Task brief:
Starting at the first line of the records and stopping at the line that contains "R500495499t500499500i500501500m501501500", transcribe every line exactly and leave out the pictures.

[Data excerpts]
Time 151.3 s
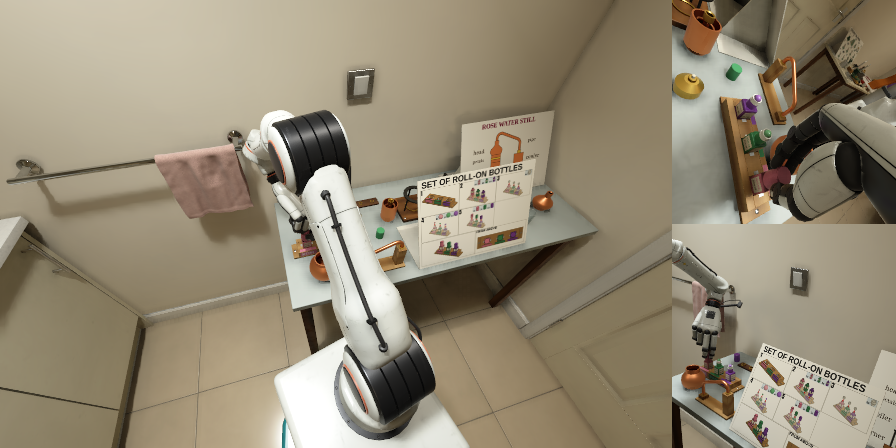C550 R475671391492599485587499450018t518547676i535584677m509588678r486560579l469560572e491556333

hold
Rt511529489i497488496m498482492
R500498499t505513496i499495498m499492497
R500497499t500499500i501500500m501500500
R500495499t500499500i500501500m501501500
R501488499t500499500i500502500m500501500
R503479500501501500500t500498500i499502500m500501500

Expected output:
Time 151.3 s
C550 R475671391492599485587499450018t518547676i535584677m509588678r486560579l469560572e491556333

hold
Rt511529489i497488496m498482492
R500498499t505513496i499495498m499492497
R500497499t500499500i501500500m501500500
R500495499t500499500i500501500m501501500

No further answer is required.